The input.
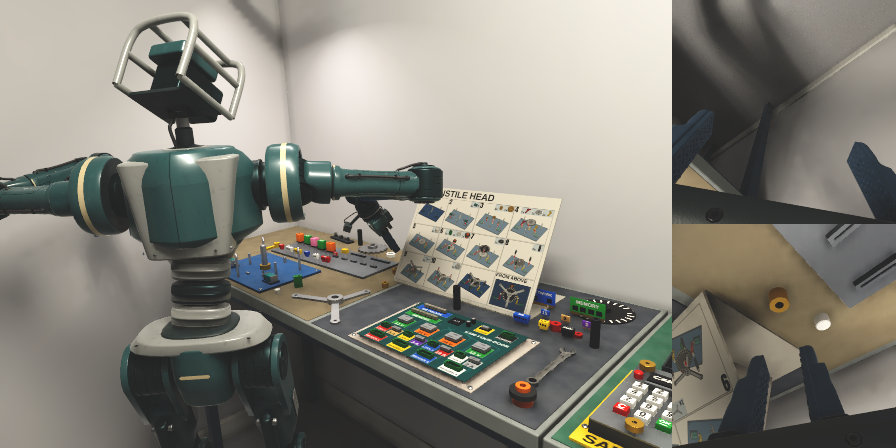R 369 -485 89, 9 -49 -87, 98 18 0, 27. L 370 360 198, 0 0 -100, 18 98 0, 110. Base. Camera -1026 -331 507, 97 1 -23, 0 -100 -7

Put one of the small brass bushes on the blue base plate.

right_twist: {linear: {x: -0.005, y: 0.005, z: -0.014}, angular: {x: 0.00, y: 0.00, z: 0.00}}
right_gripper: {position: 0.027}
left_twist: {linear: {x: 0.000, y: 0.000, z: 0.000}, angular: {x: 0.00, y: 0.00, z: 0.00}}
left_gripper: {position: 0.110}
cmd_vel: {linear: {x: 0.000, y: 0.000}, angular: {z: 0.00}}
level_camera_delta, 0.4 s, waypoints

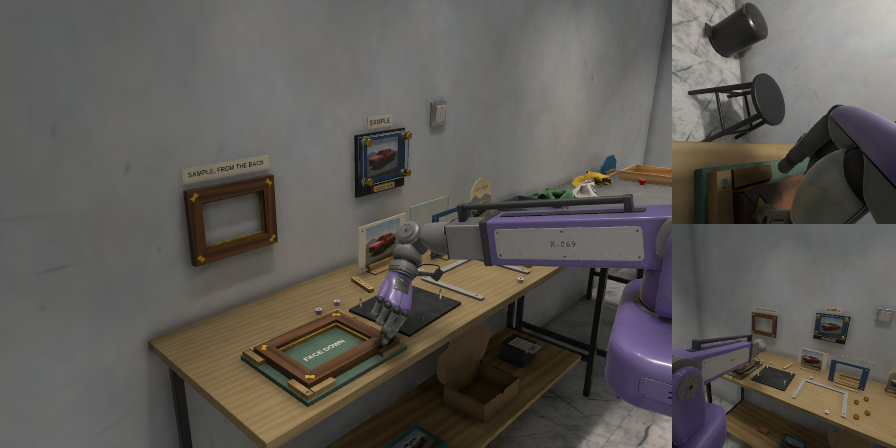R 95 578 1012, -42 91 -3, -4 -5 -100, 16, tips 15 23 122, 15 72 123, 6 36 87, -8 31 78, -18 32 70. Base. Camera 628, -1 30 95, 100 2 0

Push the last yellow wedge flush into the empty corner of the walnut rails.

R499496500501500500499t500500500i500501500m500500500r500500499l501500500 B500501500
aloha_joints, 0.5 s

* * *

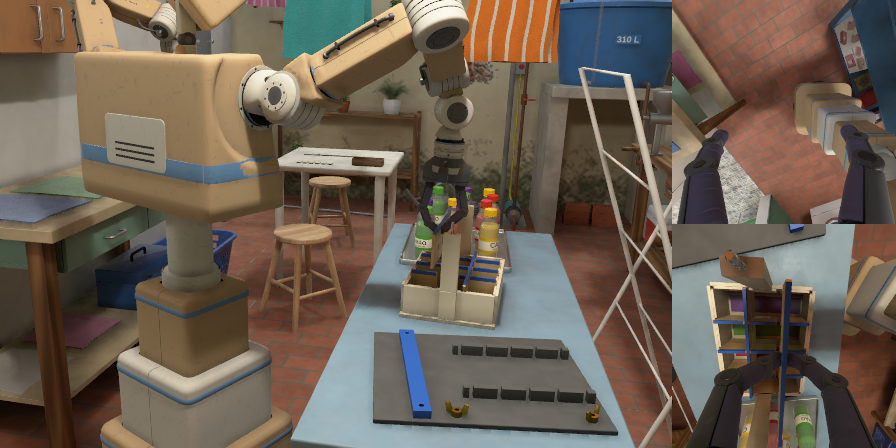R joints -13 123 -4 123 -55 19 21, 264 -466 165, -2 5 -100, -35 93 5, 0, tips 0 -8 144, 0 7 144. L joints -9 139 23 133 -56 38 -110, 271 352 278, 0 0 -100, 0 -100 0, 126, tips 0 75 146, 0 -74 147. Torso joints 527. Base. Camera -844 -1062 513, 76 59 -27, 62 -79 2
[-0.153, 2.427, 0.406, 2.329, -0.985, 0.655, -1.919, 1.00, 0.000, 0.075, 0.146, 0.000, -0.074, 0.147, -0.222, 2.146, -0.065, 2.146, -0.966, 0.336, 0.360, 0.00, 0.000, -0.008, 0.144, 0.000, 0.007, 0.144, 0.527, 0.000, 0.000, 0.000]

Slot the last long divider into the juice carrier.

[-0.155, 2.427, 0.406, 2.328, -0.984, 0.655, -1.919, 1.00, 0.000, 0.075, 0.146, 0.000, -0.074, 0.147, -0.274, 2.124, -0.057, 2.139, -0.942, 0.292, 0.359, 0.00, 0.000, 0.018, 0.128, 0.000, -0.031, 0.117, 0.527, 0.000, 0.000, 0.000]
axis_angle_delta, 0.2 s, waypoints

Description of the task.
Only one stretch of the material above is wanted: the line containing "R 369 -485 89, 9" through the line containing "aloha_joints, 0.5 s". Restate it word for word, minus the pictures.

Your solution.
R 369 -485 89, 9 -49 -87, 98 18 0, 27. L 370 360 198, 0 0 -100, 18 98 0, 110. Base. Camera -1026 -331 507, 97 1 -23, 0 -100 -7

Put one of the small brass bushes on the blue base plate.

right_twist: {linear: {x: -0.005, y: 0.005, z: -0.014}, angular: {x: 0.00, y: 0.00, z: 0.00}}
right_gripper: {position: 0.027}
left_twist: {linear: {x: 0.000, y: 0.000, z: 0.000}, angular: {x: 0.00, y: 0.00, z: 0.00}}
left_gripper: {position: 0.110}
cmd_vel: {linear: {x: 0.000, y: 0.000}, angular: {z: 0.00}}
level_camera_delta, 0.4 s, waypoints

R 95 578 1012, -42 91 -3, -4 -5 -100, 16, tips 15 23 122, 15 72 123, 6 36 87, -8 31 78, -18 32 70. Base. Camera 628, -1 30 95, 100 2 0

Push the last yellow wedge flush into the empty corner of the walnut rails.

R499496500501500500499t500500500i500501500m500500500r500500499l501500500 B500501500
aloha_joints, 0.5 s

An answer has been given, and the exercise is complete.